Mestres charuteiros fugiram então para lugares como Honduras e
República Dominicana e continuaram a produzir charutos utilizando as mesmas
denominações comerciais.
Arturo
Fuente
Bolivar
Cohiba
Davidoff
Hoyo de Monterrey
Macanudo
Montecristo
Partagas
Punch
Romeo y Julieta
Arturo
Fuente
Bastante apreciada pelos norte-americanos pela sua relação custo-benefício,
seus charutos são feitos de tabaco de Santiago. A primeira fábrica nasceu
na Flórida, em 1912, e estabeleceu-se na República Dominicana, onde tem
4 unidades. A Arturo Fuente, ainda comandada pela família Fuente,
é uma das maiores produtoras de charutos feitos à mão.
Formatos: mais de 40, entre eles Chateau Fuente Robusto (em vários
tamanhos), Churchill, Double Chateau Fuente (corona gorda), Hemingway
Signature (corona gorda), Petit Corona, Rothschild (robusto), Spanish
Lonsdale (lonsdale).
Bolivar
Lançada em 1927, só foi bem difundido no início dos anos 50. Tem
como característica principal o sabor forte. Com modelos clássicos, tem
como destaque o Belicoso Fino, com
14 cm de comprimento e 2,06 cm de diâmetro. Seu nome homenageia Simón
Bolivar, revolucionário venezuelano que “libertou” países latinos
da dominação espanhola (séc.19).
Formatos: Belicoso Fino (belicoso), Bonitas (petit corona), Corona,
Corona Extra (corona gorda), Corona Gigantes (churchill), Corona Junior
(trés petit corona), Gold Medal (lonsdale), Inmensa (lonsdale),
Palmas (panatela), Petit Corona, Royal Coronas (robusto), entre
outros.

Cohiba
Grande marca mundial. Inicialmente produzida para Fidel Castro,
foi durante muito tempo sua exclusividade. Até 1982, só os presenteados
pelo líder cubano degustavam o charuto. Depois, começou a ser vendido.
Tornou-se marca da reestruturação da indústria cubana de charutos
pós-revolução. Criado em 1966, seu nome vem das folhas de tabaco enroladas
que os primeiros indígenas fumavam. Atualmente é um dos charutos
mais falsificados entre as grandes marcas. Um toque especial vem
da fermentação tripla, só encontrada no Cohiba.

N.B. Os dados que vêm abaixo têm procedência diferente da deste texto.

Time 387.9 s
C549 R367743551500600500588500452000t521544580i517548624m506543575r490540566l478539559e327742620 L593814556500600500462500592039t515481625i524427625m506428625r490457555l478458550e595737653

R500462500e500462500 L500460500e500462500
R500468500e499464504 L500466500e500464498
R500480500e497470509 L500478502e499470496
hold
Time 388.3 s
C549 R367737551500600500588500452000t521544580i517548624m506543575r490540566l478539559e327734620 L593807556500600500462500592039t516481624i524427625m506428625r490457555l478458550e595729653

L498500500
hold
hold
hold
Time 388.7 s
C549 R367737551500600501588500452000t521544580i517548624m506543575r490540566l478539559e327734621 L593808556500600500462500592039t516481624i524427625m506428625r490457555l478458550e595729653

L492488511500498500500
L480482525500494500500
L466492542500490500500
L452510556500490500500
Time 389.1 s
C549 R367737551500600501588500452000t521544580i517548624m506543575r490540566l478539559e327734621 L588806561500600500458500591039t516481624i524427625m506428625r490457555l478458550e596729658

Fomatos: Corona Especial (panatela), Esplendidos (churchill), Exquisitos
(panatela), Lancero (panatela larga), Panatela, Robusto, Siglo I (trés
petit corona), Siglo II (petit corona), Siglo III (corona), Siglo IV (corona
gorda) e Siglo V (lonsdale).
Davidoff
Depois de algum tempo fora do mercado por conta da disputa com
a Cubatabaco, (a companhia estatal cubana de tabacos, atual Habanos S.A),
os charutos Davidoff estão hoje entre os mais vendidos nos EUA. Zino
Davidoff, um suíço expert em charutos, foi à Cuba em 1967 para representar
os charutos cubanos no mundo. Tentou comprar a Cohiba, mas só conseguiu
distribuí-lo. Em novembro de 1990, os Davidoff passaram a ser produzidos
na República Dominicana por Hendrik Kelner, conquistando os norte-americanos.

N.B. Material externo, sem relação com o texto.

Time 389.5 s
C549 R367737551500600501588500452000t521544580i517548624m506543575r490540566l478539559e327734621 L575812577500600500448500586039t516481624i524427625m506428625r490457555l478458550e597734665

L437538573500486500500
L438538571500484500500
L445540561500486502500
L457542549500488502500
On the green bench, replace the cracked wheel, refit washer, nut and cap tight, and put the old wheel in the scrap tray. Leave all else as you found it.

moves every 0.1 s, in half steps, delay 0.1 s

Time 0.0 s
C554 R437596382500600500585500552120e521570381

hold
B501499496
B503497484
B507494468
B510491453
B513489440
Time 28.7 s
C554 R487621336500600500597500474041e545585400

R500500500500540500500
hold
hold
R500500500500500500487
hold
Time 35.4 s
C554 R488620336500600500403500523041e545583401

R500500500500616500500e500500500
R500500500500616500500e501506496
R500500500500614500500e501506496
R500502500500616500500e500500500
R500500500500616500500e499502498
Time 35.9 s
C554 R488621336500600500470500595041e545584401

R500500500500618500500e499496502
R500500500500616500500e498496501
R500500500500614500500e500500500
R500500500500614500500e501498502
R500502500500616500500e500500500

Formatos: 2000 (petit corona), 4000 (corona), 5000 (corona gorda),
Aniversario Nº 1 (double corona), Aniversario Nº 2 (churchill), Double
R (robusto), Grand Cru Nº 1 (lonsdale), Grand Cru Nº 2 (corona), Grand
Cru Nº 3 (petit corona), Grand Cru Nº 4 (petit corona), Special R (robusto)
e Special T (torpedo).
Hoyo
de Monterrey
Lançado em 1865 pelo espanhol José Gener, de Tarragona. Em
1860, ele adquiriu uma vega (plantação de tabaco) em San Juan y Martinez
chamada Hoyo de Monterrey, que deu nome à marca. Uma das fábricas mais
antigas de charutos (além do Hoyo de Monterrey, também criou a extinta
La Escepcion). Por seu sabor suave, é aconselhável aos charuteiros
iniciantes. O tipo mais apreciado pelos fumadores é o Hoyo de Monterrey
Epicure Nº 2, por muitos considerado o melhor do mundo.
Formatos: Churchill, Corona, Double Corona, Epicure Nº 1 (corona
gorda) e Nº 2 (robusto), Longos (panatela) etc.

Macanudo
Possui sabor suave e intensidade mediana, agradável para iniciantes.
A suavidade adicional é adquirida pelo duplo envelhecimento das capas,
cultivadas em Connecticut (EUA). Feito na Jamaica e na República Dominicana,
sendo a primeira a maior produtora (90%). A linha Macanudo Vintage,
produzida das melhores safras, tem preços altos.
Formatos: Baron de Rothschild (lonsdale), Crystal (lonsdale), Duke
of Windsor (belicoso), Duke of Devon (corona), Hyde Park (robusto) , Portofino
(panatela), entre outros.
Montecristo
Uma das marcas cubanas mais vendidas. O modelo Montecristo
Nº 4 representa, atualmente, 1/5 das exportações cubanas de charutos.
Outro formato bem conhecido é o Torpedo Montecristo Nº 2, com sabores
mais acentuados e próprios para apreciadores. O charuto Montecristo surgiu
da união de Alonso Menendez a José Garcia, que formou a sociedade
Menendez, Garcia e Cia e criou a marca Particulares. Este
foi o caminho para o surgimento do Montecristo, em 1935, especialmente
para a venda no mercado exterior. O sucesso foi tanto que, em 1936,
eles venderam a Particulares a Cifuentes y Cia, proprietária da marca
Partagas, e adquiriram a companhia H. Upmann.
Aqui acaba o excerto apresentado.